Challenger up to the challenge
Key points
Higher interest rates will support demand for annuities, aiding Challenger’s earnings growth.
In the medium term, an ageing population, expected growth in retirement savings and regulatory reform should further underpin annuities demand.
Apollo Global Management Inc., a US private-equity and alternative-assets giant, has a minority 19.1% interest in Challenger. That provides opportunities for product innovation at Challenger and potential for corporate activity.
Challenger’s low price multiple1 provided an attractive entry point.1
Introduction
Established in 1985, Challenger is one of Australia’s largest active funds managers with $102 billion of group assets under management.2 The company is best known for Challenger Life, the dominant local provider of annuities with an estimated market share above 80%.3
Annuities are financial products offering lifetime or fixed-term payments. Investors in annuities choose if they want payments to last a fixed number of years, for their life expectancy, or for the rest of their life. Annuities typically suit retirees wanting more fixed income in their portfolio, lower risk and reliable income.
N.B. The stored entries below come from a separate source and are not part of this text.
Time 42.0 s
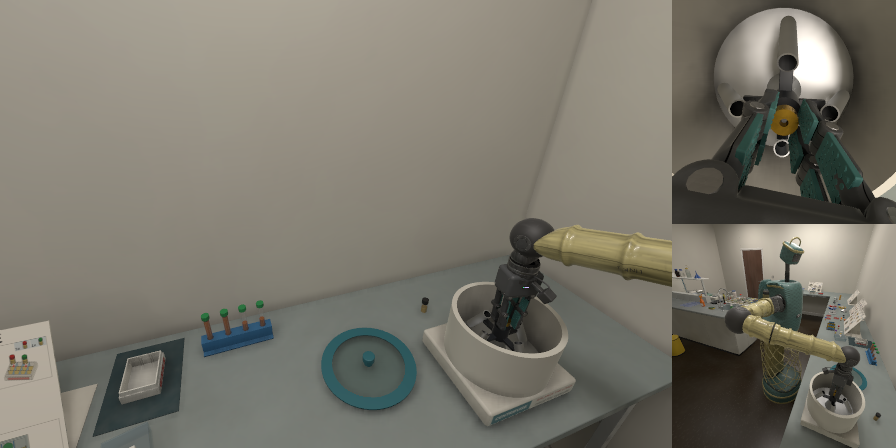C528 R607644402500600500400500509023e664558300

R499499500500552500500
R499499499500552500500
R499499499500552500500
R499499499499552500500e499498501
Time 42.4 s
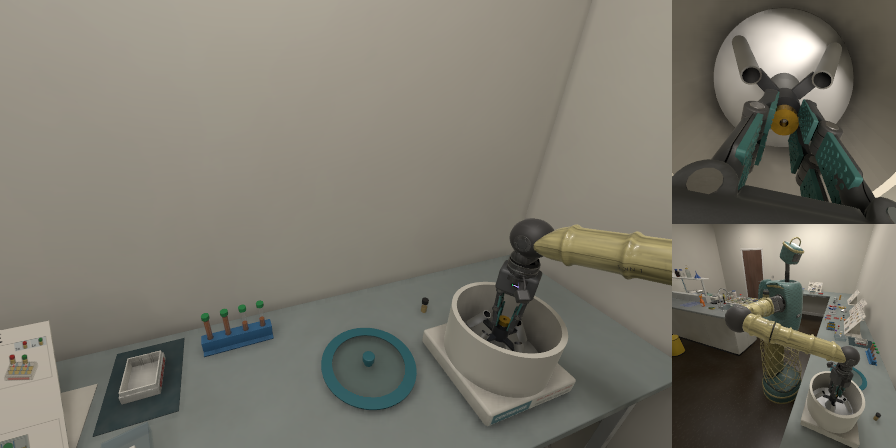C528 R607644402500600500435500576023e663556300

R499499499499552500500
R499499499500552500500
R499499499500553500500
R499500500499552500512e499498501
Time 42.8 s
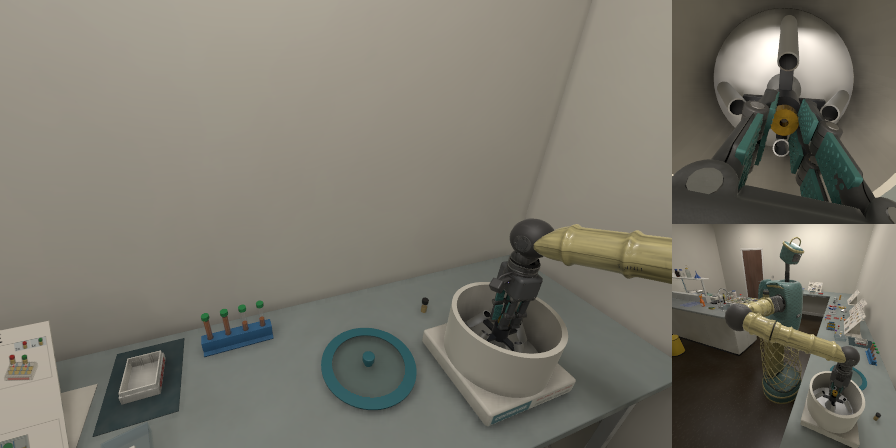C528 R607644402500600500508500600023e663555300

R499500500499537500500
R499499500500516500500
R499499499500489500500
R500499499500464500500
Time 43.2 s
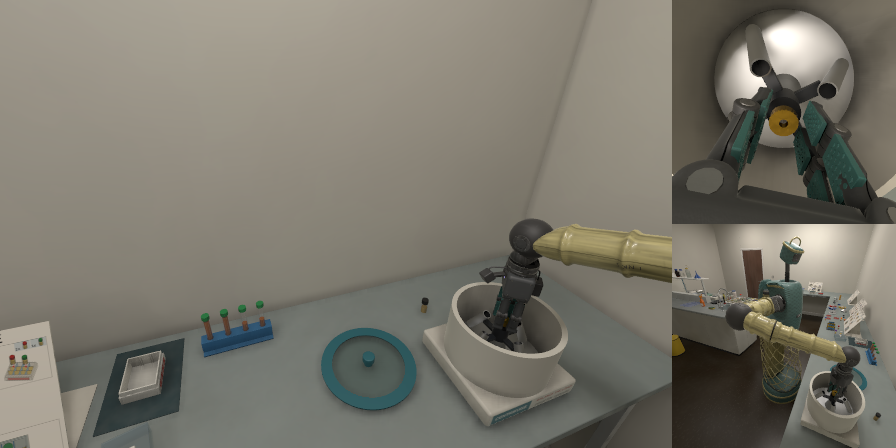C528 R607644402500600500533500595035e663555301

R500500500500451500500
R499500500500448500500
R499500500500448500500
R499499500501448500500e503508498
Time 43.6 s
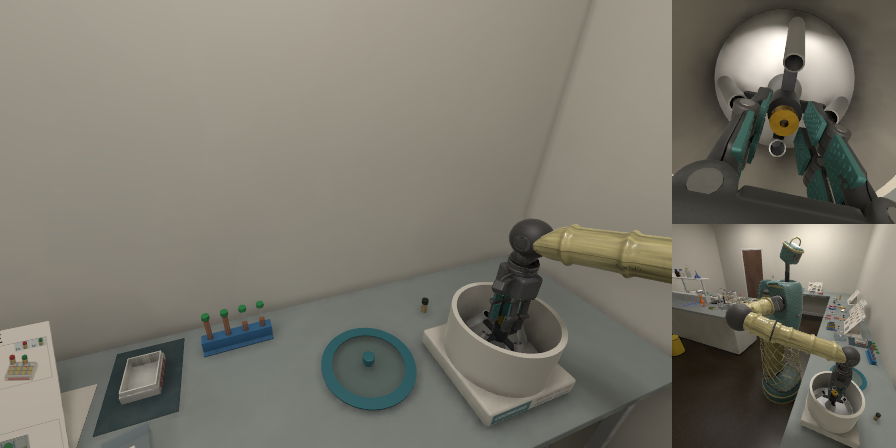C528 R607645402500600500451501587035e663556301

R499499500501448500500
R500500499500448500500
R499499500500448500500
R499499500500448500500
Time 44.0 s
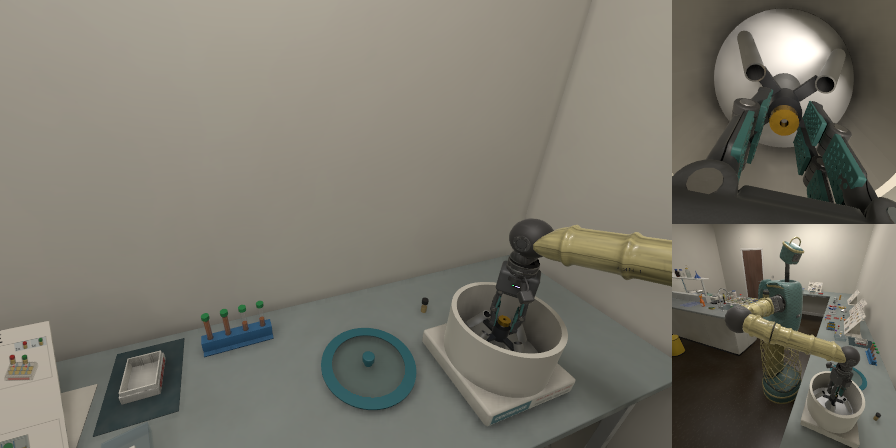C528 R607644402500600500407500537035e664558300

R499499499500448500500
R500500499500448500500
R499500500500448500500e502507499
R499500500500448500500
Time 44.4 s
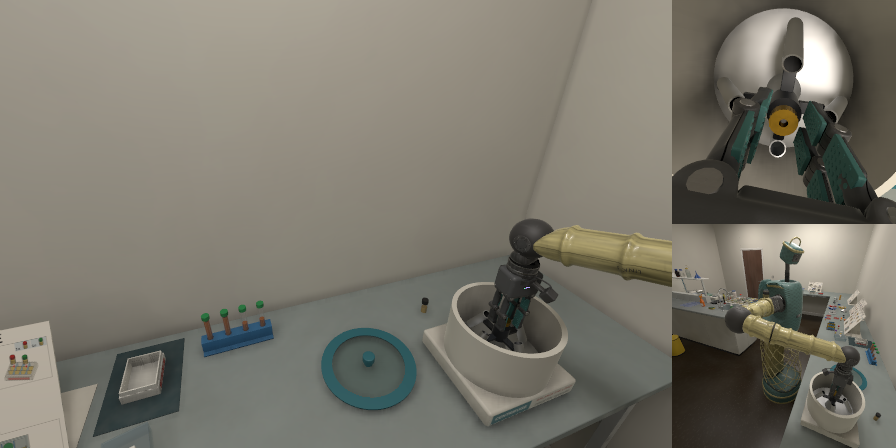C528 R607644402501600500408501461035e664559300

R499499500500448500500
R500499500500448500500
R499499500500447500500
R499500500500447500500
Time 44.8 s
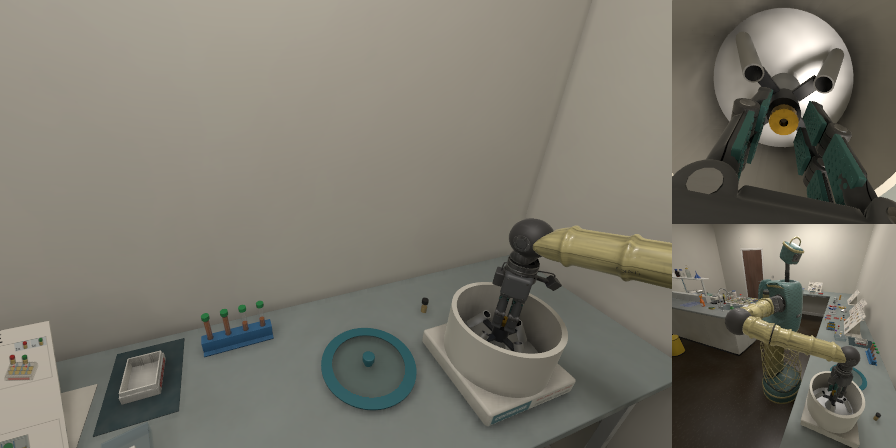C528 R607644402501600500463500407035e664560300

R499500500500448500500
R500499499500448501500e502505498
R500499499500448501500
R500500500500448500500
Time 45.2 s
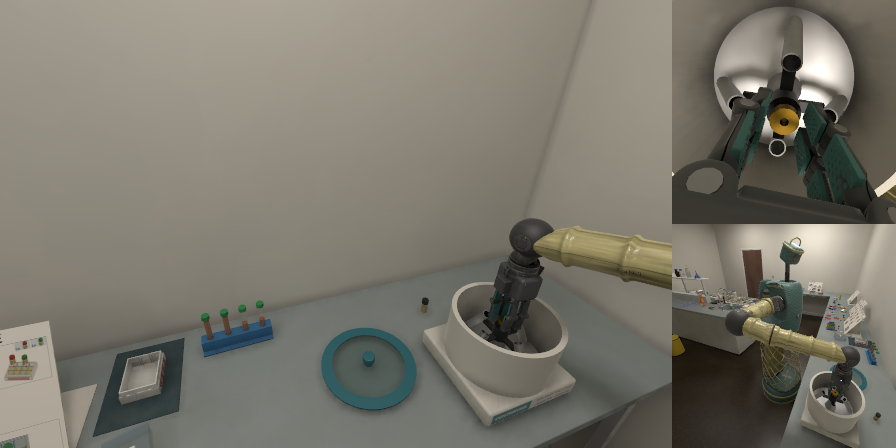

Challenger’s funds-management business comprises Fidante, a business that takes minority interests in separately branded funds-management firms. Challenger provides distribution, administration and business support to Fidante-affiliated firms, leaving managers of those firms to focus on managing investment portfolios. Fidante has a good mix of investment managers. Over three years, 80% of funds held through Fidante have outperformed their benchmark index.4
Shares in Challenger, (ASX: CGF), rallied from 2010 to 2017 (see Chart 1 below) as its funds under management grew more than threefold during that period.5 Challenger benefited from higher interest rates in the previous decade that supported annuities demand. The market liked Challenger’s dominant position in annuities, and its leverage to an ageing population and mandated growth in retirement savings.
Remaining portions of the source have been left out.